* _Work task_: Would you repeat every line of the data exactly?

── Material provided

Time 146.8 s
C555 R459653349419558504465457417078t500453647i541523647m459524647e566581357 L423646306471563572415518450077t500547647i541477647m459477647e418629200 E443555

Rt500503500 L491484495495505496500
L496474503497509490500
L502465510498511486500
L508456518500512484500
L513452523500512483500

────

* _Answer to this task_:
Time 146.8 s
C555 R459653349419558504465457417078t500453647i541523647m459524647e566581357 L423646306471563572415518450077t500547647i541477647m459477647e418629200 E443555

Rt500503500 L491484495495505496500
L496474503497509490500
L502465510498511486500
L508456518500512484500
L513452523500512483500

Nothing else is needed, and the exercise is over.